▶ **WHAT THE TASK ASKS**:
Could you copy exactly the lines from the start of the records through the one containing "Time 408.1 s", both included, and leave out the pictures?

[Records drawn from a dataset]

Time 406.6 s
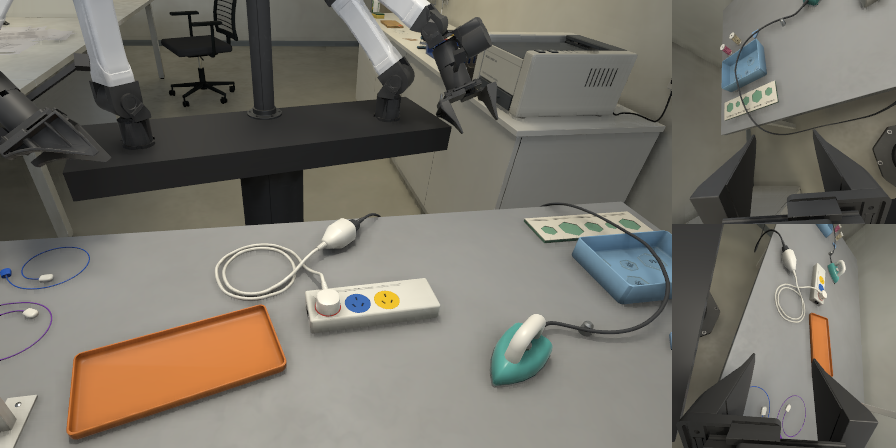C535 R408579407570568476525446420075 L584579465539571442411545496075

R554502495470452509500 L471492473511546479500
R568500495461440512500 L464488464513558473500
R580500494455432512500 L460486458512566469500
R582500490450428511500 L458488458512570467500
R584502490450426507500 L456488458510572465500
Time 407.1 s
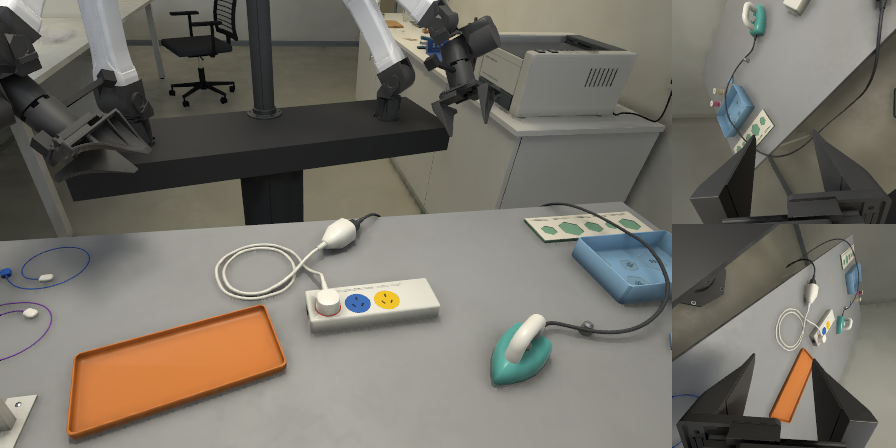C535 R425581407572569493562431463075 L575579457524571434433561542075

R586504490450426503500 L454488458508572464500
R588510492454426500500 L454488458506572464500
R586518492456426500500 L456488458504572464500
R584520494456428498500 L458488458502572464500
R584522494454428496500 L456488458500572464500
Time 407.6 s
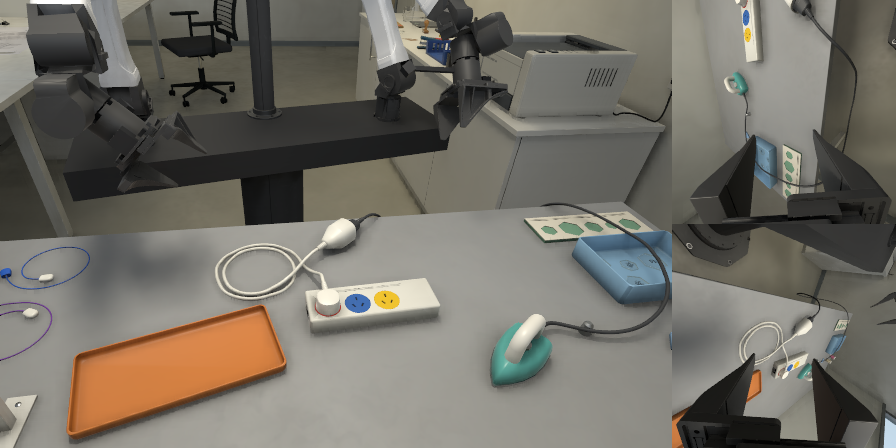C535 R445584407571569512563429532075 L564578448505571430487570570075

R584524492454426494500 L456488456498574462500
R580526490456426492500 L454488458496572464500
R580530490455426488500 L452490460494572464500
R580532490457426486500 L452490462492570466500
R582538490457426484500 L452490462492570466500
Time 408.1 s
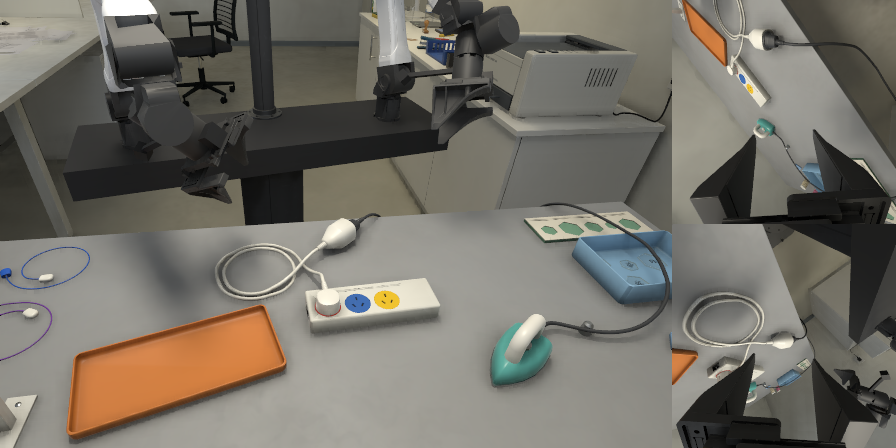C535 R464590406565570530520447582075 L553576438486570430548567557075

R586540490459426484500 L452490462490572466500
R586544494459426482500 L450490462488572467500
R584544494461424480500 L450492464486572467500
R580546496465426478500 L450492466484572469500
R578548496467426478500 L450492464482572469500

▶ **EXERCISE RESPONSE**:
Time 406.6 s
C535 R408579407570568476525446420075 L584579465539571442411545496075

R554502495470452509500 L471492473511546479500
R568500495461440512500 L464488464513558473500
R580500494455432512500 L460486458512566469500
R582500490450428511500 L458488458512570467500
R584502490450426507500 L456488458510572465500
Time 407.1 s
C535 R425581407572569493562431463075 L575579457524571434433561542075

R586504490450426503500 L454488458508572464500
R588510492454426500500 L454488458506572464500
R586518492456426500500 L456488458504572464500
R584520494456428498500 L458488458502572464500
R584522494454428496500 L456488458500572464500
Time 407.6 s
C535 R445584407571569512563429532075 L564578448505571430487570570075

R584524492454426494500 L456488456498574462500
R580526490456426492500 L454488458496572464500
R580530490455426488500 L452490460494572464500
R580532490457426486500 L452490462492570466500
R582538490457426484500 L452490462492570466500
Time 408.1 s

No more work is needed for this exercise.